International Commercial Arbitration Proceedings
International trade secret disputes often get heard in arbitration forums in the United States. Cases of trade secret theft by joint venturers, collaborators, corporate partners, and foreign employees can all end up in arbitration through contractual arbitration clauses. International arbitration forums include the International Centre for Dispute Resolution (the international division of the American Arbitration Association, known as the ICDR) and the International Chamber of Commerce International Court of Arbitration (ICC). American trade secret holders should consider using arbitration clauses when entering into contracts that call for disclosing trade secrets. For model arbitration clauses providing for ICDR or ICC arbitration, see the ICDR’s Clauses webpage or the ICC’s Arbitration Clause webpage. Companies also can negotiate for a U.S. location as the contractually identified place of arbitration.
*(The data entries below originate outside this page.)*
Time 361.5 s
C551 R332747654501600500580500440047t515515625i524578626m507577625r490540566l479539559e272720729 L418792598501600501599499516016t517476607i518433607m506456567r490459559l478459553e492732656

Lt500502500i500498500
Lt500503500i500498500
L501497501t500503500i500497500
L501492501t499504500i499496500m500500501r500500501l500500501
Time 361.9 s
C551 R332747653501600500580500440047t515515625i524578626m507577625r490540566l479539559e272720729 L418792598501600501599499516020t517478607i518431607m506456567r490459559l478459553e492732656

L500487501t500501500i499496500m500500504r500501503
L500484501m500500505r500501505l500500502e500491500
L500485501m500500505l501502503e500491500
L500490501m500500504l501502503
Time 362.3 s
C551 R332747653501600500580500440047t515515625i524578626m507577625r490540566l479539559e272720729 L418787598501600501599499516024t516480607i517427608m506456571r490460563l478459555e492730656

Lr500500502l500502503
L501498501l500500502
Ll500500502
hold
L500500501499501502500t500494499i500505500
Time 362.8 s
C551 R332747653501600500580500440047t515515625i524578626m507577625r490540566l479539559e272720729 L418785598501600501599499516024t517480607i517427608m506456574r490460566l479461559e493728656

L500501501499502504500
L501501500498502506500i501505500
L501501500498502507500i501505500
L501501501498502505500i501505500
Nonjudicial Remedies Through U.S. Government Intervention
Two extrajudicial remedies can aid American businesses in combatting foreign trade secret misappropriation in appropriate cases:
- The Entity List
- The SDN List
Both of these remedies require the U.S. government’s willingness to intervene to assist victims of trade secret misappropriation.
The Entity List
When the government places a company on the “Entity List,” the wrongdoer is banned from acquiring exports of U.S.-origin items. The Department of Commerce administers the Entity List as part of the Export Administration Regulations. The victim approaches the End-User Review Committee, whose members are drawn from the Departments of Commerce, State, Defense, Energy, and, at times, Treasury, requesting that a foreign wrongdoer be added to the Entity List. The End-User Review Committee can add entities to the Entity List where there is “reasonable cause to believe, based on specific and articulable facts, that the entity has been involved, is involved, or poses a significant risk of being or becoming involved in activities that are contrary to the national security or foreign policy interests of the United States. . . .” 15 C.F.R. § 744.11(b). This can be shown by theft of American trade secrets in certain cases. For example, in 2018, the Department of Commerce invoked the Entity List and restricted exports to Fujian Jinhua Integrated Circuit Company, Ltd. (Jinhua) of China. Jinhua faces criminal and civil litigation in California for the alleged misappropriation of dynamic random-access memory (DRAM) technology from an American semiconductor manufacturer.
The SDN List
If the government names a misappropriator on the SDN List, then U.S. persons are prohibited from engaging in transactions with the wrongdoer. A victim can contact the U.S. Department of the Treasury’s Office of Foreign Assets Control to request that a foreign wrongdoer be named to the SDN List for engaging in significant malicious cyber-enabled activities. U.S. persons are prohibited from engaging in any transactions with foreign wrongdoers named to this list, and non-U.S. persons who engage with the foreign wrongdoer in significant transactions (including investments or major deals or partnerships) can incur sanctions for doing so. This remedy can apply in cases of trade secret misappropriation performed through malicious cyber-enabled activities that threaten the national security, foreign policy, or the economic health or financial stability of the United States.
Summary
In the last five years, trade secret owners have faced increasing threats of misappropriation from foreign actors. During the same period, though, the tools available to combat foreign misappropriation have greatly improved and expanded. The 2016 passage of the DTSA has proven a game changer in international trade secret litigation. At the same time, expanded use of the ITC and international arbitration have helped trade secret victims of foreign wrongdoing obtain relief in the United States.